The effect of school shootings on student performance

If you’re looking for an economics of violence paper that uses a differences-in-differences strategy, look no further! Here is the abstract:

We analyze how fatal shootings in high schools affect schools and students using data from shooting databases, school report cards, and the Common Core of Data. We examine schools’ test scores, enrollment, number of teachers, graduation, attendance, and suspension rates at schools that experienced a shooting, employing a difference-in-differences strategy that uses other high schools in the same district as the comparison group. Our findings suggest that homicidal shootings significantly decrease the enrollment of students in Grade 9 and test scores in math and English standardized tests. Using student-level data from California, we confirm that shootings lower test results for students who remain enrolled.

Female rulers and violence

Are female rulers more or less violent than male ones? This is what NYU researchers Oeindrilla Dube and S.P. Harish try to answer in their paper, “Queens.”

Female leadership is often endogenous, so Dube and Harish examine data from 15th-20th century European monarchs. Hereditary succession means that women are more likely to attain power when kings lack a male heir, or have a sister. Using this as an instrument, the authors find that queens participate in more interstate conflict, without experiencing more internal conflict.

The Scramble for Africa’s effect on political violence

In 1884, German Chancellor Otto von Bismarck organized the Berlin Conference, inviting representatives from a number of European nations to decide how Africa should be colonized. The Conference was the peak of ‘The Scramble for Africa’ among European nations. After rounds of bargaining, these European states decided how to partition Africa amongst themselves.

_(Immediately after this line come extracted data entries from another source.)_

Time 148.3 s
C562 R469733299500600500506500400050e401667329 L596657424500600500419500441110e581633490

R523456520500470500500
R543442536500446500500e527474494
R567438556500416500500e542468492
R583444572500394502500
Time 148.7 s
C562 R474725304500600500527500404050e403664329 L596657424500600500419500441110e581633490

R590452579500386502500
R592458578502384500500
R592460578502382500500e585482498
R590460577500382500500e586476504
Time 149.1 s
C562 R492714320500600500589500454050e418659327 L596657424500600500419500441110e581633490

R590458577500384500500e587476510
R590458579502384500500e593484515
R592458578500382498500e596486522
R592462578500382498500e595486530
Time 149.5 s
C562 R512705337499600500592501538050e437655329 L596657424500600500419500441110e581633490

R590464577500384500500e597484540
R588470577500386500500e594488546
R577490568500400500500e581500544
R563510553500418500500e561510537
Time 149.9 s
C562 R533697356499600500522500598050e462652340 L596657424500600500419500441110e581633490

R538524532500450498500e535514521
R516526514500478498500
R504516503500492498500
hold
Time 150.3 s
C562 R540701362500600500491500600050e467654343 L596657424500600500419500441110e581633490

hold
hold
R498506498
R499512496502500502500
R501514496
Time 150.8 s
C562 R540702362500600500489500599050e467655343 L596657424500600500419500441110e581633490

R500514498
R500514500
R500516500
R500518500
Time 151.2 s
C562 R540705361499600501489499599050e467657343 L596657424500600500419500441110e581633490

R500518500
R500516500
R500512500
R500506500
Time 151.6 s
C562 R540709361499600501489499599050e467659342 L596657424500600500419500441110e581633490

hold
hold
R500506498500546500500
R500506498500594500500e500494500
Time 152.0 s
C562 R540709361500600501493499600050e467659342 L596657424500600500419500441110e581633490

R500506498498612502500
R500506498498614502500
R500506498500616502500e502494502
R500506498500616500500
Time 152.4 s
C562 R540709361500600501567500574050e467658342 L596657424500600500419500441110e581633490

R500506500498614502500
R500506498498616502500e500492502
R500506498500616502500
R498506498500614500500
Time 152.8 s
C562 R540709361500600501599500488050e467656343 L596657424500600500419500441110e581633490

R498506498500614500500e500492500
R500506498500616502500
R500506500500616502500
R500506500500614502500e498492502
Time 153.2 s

A lot of the division was arbitrary, since the Conference’s delegates had no knowledge of the African continent, aside from its landmass and water bodies.

Economists Stelios Michalopoulos and Elias Papaioannou use African borders’ arbitrary distribution as a quasi-natural experiment to study the Scramble’s effect on political violence. The borders’ essentially random assignment means that they often cut through pre-colonial tribal and ethnic homelands – for example, the Yoruba people were split between Nigeria and Benin-Dahomey. Michaloupolos and Papioannou find that countries with more ethnic partitioning experience more violence today.

This is an amazing paper, and I highly recommend it. Here is a video of Stelios Michaloupolos presenting it:

Can social welfare programs reduce suicides?

Yes, according to my research with Christopher Roth, my University of Oxford colleague. Our working paper is here.

We use two strategies to identify causality – which my students know I prioritize in micro-empirical research.

First, we use a randomized experiment. The Indonesian government randomly selected 180 sub-districts, the treatment group, to receive a cash transfer, and another 180 sub-districts, the control group, to receive no cash.

The cash transfer program, Program Keluarga Harapan (PKH), targets very poor Indonesians, and provides about 12 percent of their income.

We find that PKH reduces suicides by about 15 percent.

Second, we use a differences-in-differences approach with the PKH’s subsequent roll-out over all of Indonesia. The results are very similar.

This offers causal evidence that social welfare programs can reduce suicides and improve mental health in developing countries.